In Sicilia torna a soffiare il vento del separatismo. Di scena la prima marcia per l’Indipendenza andata in scena domenica a Palermo. Erano un migliaia di persone. Con la presenza di delegazioni arrivate dal Veneto, dalla Sardegna e dalla Catalogna. Tutti uniti da una parola d’ordine: libertà.

Quella di ieri, in Sicilia, è stata la prima manifestazione popolare. La prima, ovviamente, dopo l’epopea del Separatismo siciliano che risale agli anni ’40 e agli anni ’50 del secolo passato. La ‘notizia’, oggi, è che un bel numero di siciliani torna a sognare l’Indipendenza. Oggi proveremo a raccontare ai lettori in America perché sta avvenendo tutto questo.

Alla base c’è il fallimento dell’euro che sta trascinando nel baratro la ‘presunta’ Unione europea. Ovviamente, sulle schifezze che avvengono in Europa la disinformazione è pressoché totale.

C’è un dato che pochissimi organi di informazione, dal lontano 2001 ad oggi, mettono in evidenza: nella cosiddetta Unione europea ci sono ben dieci Paesi che non hanno aderito all’euro. Perché l’euro è frutto di una presunzione massonica (leggere massoni che stanno dietro la moneta unica europea). Una moneta unica per tanti Paesi è la risultante di un’unione politica. E’ l’unione politica che deve condurre alla moneta unica. E non viceversa.

Infatti, senza unione politica alle spalle l’euro è un fallimento. Dieci Paesi della stessa Unione – Inghilterra in testa – come già ricordato, non hanno aderito alla moneta unica. E in Europa si moltiplicano le Regioni che hanno cominciato la lotta per l’Indipendenza.

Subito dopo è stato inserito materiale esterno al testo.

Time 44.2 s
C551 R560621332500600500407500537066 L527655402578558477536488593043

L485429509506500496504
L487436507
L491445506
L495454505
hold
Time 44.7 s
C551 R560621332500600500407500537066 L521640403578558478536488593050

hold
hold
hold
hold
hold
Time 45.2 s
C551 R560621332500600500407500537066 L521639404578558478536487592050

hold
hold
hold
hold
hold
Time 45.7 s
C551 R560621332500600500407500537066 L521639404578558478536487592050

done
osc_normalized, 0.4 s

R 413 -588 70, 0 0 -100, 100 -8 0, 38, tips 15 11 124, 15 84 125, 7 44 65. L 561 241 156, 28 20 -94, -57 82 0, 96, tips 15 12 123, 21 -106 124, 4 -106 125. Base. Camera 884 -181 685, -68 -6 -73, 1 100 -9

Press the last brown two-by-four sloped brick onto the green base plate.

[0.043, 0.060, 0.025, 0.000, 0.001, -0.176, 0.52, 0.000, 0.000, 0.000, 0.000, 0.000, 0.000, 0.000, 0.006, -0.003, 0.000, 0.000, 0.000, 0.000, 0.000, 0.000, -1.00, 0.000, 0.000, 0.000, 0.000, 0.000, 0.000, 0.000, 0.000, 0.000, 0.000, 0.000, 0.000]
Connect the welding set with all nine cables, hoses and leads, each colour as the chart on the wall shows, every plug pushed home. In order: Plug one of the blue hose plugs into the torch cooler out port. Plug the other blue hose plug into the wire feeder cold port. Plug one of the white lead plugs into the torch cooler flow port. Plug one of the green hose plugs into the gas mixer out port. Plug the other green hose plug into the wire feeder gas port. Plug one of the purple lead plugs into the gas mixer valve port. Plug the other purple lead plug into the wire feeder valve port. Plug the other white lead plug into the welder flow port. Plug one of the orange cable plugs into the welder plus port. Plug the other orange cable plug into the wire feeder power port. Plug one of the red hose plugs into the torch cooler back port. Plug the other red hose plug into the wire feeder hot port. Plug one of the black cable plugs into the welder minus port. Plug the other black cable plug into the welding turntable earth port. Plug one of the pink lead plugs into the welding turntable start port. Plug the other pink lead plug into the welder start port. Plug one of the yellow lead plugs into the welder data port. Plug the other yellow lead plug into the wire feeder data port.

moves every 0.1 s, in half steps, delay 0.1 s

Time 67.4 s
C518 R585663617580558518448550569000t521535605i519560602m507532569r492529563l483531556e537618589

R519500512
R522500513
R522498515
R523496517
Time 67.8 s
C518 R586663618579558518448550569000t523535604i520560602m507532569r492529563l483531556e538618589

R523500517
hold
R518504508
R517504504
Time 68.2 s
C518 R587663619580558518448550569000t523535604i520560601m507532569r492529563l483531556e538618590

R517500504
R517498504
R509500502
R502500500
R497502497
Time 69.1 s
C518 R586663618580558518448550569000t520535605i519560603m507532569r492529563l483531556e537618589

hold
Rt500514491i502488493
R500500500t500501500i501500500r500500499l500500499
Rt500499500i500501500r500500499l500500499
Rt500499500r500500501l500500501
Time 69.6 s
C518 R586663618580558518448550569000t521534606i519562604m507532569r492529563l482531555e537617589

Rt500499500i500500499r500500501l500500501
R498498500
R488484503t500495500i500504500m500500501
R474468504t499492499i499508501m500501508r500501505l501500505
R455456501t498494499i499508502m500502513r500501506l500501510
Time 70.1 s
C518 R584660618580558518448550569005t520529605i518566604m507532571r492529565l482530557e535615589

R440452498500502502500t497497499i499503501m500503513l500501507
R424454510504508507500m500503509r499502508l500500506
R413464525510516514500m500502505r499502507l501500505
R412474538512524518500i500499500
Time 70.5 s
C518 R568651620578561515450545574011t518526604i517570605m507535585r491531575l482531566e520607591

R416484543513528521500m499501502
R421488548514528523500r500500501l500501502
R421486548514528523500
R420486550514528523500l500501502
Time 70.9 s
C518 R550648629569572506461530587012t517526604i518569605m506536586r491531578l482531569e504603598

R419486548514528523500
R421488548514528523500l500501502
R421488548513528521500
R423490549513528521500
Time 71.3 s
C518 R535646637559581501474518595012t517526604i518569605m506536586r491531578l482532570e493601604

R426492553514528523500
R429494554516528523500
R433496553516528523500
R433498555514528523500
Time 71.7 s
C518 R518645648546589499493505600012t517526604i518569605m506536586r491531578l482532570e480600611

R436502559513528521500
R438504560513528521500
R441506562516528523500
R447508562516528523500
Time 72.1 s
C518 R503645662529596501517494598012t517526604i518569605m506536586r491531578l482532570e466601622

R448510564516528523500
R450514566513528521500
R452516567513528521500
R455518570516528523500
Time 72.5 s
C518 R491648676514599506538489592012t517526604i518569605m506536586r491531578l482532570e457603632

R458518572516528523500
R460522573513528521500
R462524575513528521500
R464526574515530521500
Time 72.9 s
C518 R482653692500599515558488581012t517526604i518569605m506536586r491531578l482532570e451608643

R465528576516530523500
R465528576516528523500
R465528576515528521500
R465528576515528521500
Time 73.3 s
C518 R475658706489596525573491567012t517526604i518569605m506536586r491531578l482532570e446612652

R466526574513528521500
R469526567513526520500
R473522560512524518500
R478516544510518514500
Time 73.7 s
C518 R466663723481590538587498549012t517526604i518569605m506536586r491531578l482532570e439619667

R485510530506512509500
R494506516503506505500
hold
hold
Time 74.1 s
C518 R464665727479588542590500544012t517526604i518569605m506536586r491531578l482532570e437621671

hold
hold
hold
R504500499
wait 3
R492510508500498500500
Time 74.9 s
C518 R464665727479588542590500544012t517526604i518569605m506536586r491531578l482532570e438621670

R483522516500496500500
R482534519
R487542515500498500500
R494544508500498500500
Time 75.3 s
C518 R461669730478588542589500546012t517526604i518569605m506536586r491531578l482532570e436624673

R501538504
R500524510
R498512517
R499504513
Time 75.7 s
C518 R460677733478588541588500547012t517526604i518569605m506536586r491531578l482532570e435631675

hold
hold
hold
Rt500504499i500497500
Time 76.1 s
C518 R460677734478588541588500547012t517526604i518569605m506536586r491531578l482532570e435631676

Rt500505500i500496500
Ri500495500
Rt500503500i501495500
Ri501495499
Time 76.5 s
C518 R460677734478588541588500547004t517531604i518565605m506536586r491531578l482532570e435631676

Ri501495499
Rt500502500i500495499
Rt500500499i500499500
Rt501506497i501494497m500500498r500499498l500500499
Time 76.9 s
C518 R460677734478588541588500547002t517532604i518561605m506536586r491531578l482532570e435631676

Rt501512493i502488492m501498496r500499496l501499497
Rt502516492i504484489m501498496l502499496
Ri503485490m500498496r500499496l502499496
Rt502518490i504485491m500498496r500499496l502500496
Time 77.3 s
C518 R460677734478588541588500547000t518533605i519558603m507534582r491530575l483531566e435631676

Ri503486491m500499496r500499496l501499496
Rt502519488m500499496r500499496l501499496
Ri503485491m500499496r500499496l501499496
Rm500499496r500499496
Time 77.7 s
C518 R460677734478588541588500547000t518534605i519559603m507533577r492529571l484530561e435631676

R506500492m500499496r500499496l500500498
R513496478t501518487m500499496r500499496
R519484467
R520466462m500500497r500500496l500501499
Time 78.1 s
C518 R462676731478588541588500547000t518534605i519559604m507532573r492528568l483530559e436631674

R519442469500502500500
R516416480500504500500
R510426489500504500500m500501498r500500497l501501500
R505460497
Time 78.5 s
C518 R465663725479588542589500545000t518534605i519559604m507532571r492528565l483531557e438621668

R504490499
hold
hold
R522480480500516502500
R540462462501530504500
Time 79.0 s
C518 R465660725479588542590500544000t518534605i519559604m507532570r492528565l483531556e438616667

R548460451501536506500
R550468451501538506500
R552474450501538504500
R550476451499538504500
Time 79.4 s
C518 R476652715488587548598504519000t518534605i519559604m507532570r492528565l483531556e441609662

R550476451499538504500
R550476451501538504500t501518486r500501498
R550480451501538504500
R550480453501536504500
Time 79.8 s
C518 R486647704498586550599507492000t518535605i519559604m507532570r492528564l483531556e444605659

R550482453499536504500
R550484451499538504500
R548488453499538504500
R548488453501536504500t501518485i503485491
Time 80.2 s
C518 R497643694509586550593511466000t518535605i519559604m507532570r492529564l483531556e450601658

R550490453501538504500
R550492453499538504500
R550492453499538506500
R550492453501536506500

La Catalogna lotta per l’Indipendenza. La Scozia chiede l’Indipendenza. Le Fiandre chiedono di andare da sole. La Corsica anela all’Indipendenza. In Italia il Veneto è in rivolta e vuole l’Indipendenza. La Sardegna per ora non alza i toni. Ma lì il Movimento Indipendentista non sfonda perché gli interessi di gruppi internazionali e il clientelismo di Berlusconi e del centrosinistra è ancora forte. Ma è solo questione di tempo. Perché l’Unione europea, al di là delle ‘minchiate’ che raccontano, è ormai in caduta libera. Oggi l’Unione europea dell’euro è controllata dalla Germania.
Ma sono in tanti, in Europa, a non tollerare il dominio di quello che viene chiamato il Quarto Reich”.

E’ in questo scenario che si inserisce la prima marcia per l’Indipendenza della Sicilia andata in scena ieri, Certo, non siamo ancora alle grandi manifestazioni popolari che alla fine degli anni ’40 accompagnavano il Movimento separatista di Andrea Finocchiaro Aprile, Attilio Castrogiovanni, Antonio Canepa, Concetto Gallo e via continuando con i grandi nomi dell’Indipendentismo siciliano del secondo dopoguerra. Ma, anche in questo caso, è solo questione di tempo. Perché l’euro e l’Unione europea non potranno che produrre altro malessere sociale e altri danni.
indipendestisti

Le bandiere degli indipendentisti sardi, veneti e catalani sventolano insieme a quelle siciliane

Ieri, durante la marcia per l’Indipendenza, il rappresentante della Catalogna ha raccontato che loro, per arrivare a portare in piazza milioni di persone hanno impiegato vent’anni. “Qui in Sicilia, in pochi mesi, siete già tanti. Tantissimi. Tra qualche anno sarete la maggioranza della Sicilia, perché l’Unione europea e l’euro lavorano per voi”.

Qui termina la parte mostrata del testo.